You’d think by now I’d have learned. I just spent a good thirty minutes thinking about and writing a comment which, as I was perusing, proof-reading, Blogger ate. Just like yesterday, on a different blog. It is mind-numbing. I’m now writing in an editor, and will copy and paste. At least, when Blogger deletes it, I’ll have a record to update and attempt to repost! Now to try and recreate what I’d thought of.

It’s hard to argue with your seeing the excesses of your ‘homeland,’ if you even think of India that way, as being different. However, while the atrocities we see daily in, for example, the US or that bastion of the Common Law, the UK, may not be as egregious—or egregious in a different way, perhaps—they are atrocities nonetheless.
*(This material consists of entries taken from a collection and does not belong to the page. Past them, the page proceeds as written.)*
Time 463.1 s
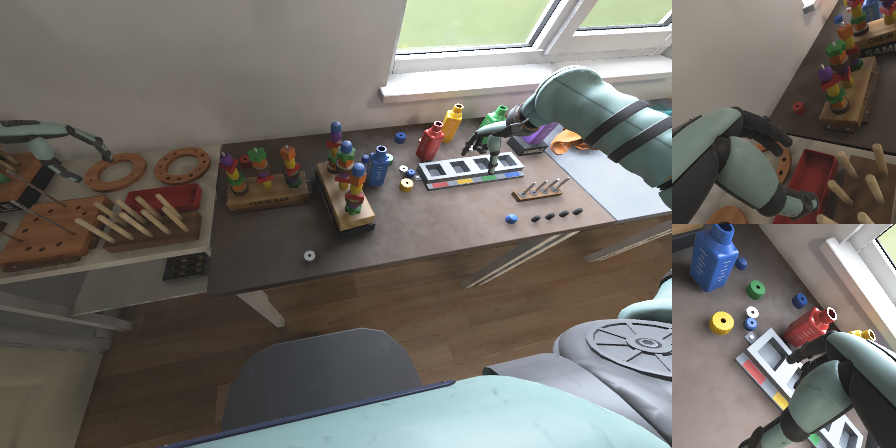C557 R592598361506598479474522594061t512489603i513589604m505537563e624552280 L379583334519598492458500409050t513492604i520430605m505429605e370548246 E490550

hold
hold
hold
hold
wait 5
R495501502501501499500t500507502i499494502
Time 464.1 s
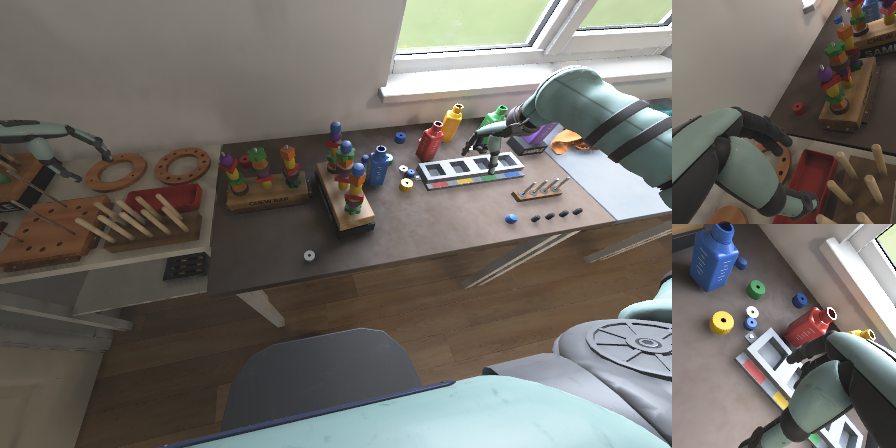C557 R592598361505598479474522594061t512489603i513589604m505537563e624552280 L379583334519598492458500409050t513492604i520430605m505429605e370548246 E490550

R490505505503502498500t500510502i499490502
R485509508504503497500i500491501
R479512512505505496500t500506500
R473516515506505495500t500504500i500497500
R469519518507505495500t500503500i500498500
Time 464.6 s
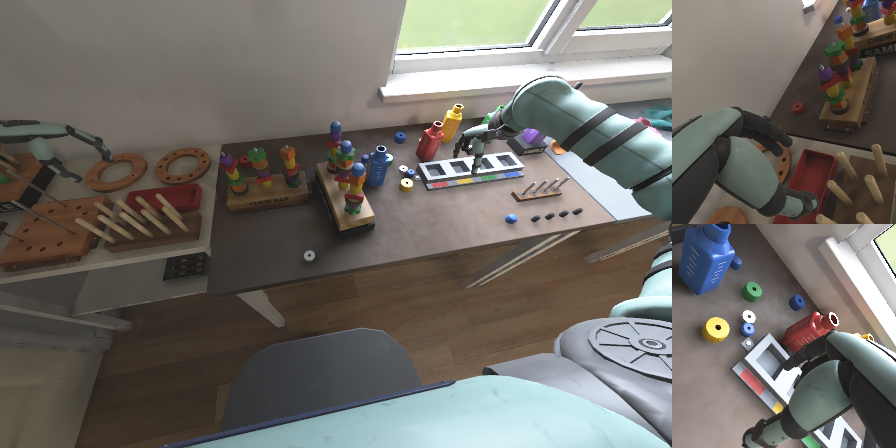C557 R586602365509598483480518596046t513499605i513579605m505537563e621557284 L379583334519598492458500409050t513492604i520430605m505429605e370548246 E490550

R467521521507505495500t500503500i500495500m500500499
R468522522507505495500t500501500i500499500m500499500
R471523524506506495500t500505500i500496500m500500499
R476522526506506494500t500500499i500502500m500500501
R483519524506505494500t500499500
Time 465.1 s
More importantly, they are rooted in the same earth: traditional, faith-based, protect the tribe beliefs.

As you point out, education is the cure. Fact-based education rather than fantasy- or belief-based education. Education available to all, no matter their gender, skin color, family wealth, orientation, whether they live in India or the Middle East or the estate slums of the UK’s big cities or the American Deep South (or one of the regions where inhabitants wish for the Deep South in philosophy if not weather).
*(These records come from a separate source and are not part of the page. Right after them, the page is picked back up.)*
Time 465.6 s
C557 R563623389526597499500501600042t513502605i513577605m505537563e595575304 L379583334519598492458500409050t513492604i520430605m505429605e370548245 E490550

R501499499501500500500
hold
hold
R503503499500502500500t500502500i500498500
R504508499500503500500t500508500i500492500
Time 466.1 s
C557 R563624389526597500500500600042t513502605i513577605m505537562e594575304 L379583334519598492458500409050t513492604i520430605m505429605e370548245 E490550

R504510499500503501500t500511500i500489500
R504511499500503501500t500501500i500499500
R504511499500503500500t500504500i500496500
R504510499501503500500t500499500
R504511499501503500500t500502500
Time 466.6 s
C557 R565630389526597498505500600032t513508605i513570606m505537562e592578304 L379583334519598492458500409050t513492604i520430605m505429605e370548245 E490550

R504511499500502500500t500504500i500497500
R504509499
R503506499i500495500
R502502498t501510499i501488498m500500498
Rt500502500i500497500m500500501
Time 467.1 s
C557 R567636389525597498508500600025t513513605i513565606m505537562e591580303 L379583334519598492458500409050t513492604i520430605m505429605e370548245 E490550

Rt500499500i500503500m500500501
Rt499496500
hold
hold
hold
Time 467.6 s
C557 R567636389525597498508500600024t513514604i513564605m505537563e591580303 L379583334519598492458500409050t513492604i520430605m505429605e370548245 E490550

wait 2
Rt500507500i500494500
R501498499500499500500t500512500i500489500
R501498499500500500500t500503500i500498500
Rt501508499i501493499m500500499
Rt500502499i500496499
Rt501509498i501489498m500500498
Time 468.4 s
This is not a suggestion that you keep quiet; far from it. Illuminating problems, recognizing and identifying them as problems, those are the only ways to improve the situation. Don’t submit to the nay-sayers, the uneducated no matter their degrees. Keep shining the light; not all vermin are hiding in the corners or under the rug. Some are in plain sight, in our governments, in our churches, in our schools.

Thank you for one bright lamp!  

~

Blogger Scientiae said...

Tony, I certainly didn't mean to imply that we don't have our own problems here (and in the UK, and France, and...) with bigotry, wildly irrational sectarian/religious thought masquerading as major political parties, etc. Anyone who's suffered through the American political scene in the last 15 years knows better.
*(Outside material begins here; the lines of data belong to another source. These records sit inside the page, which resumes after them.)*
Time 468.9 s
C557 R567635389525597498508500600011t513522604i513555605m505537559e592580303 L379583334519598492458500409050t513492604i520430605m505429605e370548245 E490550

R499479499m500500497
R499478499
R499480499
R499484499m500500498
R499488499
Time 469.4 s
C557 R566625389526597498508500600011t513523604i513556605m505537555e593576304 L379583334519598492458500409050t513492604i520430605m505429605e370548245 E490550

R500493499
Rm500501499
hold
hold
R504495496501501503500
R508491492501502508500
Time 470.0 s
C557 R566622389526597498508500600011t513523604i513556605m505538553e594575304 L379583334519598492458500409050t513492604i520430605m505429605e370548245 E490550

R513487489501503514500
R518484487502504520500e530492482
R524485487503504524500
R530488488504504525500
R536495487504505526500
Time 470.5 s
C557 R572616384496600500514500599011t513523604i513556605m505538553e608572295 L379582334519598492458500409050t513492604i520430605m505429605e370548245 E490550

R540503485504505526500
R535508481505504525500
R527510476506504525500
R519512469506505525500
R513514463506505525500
The difference between the US and India is that here in the US, when something is identified as bigotry, that label is at least a little pejorative. Bigots can't be blatant about it here and retain general public approval. In all but the most cretinous of families, the dinner table isn't filled with observations on how thus-and-so-group are so much worse than 'we' are, complete with slurs.

That's not the case in India. Perfectly 'respectable' people feel free to be as racist, sectarian, or otherwise bigoted as they like--at length, and in public. And because of 'respect for elders', no-one ever contradicts or cuts off these mental midgets. They're alllowed to spew their poison wherever they like, with no consequence. To those of us revolted by the kind of small-minded, insular bigotry that produces this 'thinking', it's nerve-wracking if not nauseating.

And no, India's not 'the homeland.' Nashville is. I was born in the States, and raised here, and acculturated here for the most part--the exceptions are things I took on deliberately, as an adult. But my parents are Indian, and many of the people I love are Indian, and are also wonderful human beings; and I love Indian art and history and pop music. *blushes* In the year I lived there, I found it an incredible place, beautiful and fierce and overwhelming in every possible way, both good and bad.

So I'm emotionally invested in India. However few the pieces of my identity that come from there, the ones that do are deeply rooted. (Like my cousins, whom I honestly both love and admire. It's one thing to grow up fair-minded in the States; it's another entirely to grow up fair-minded in India.)

And even without all that, I still couldn't but help want India to be a better place for the people who live there--because other humans' suffering diminishes us, and dims the light everywhere.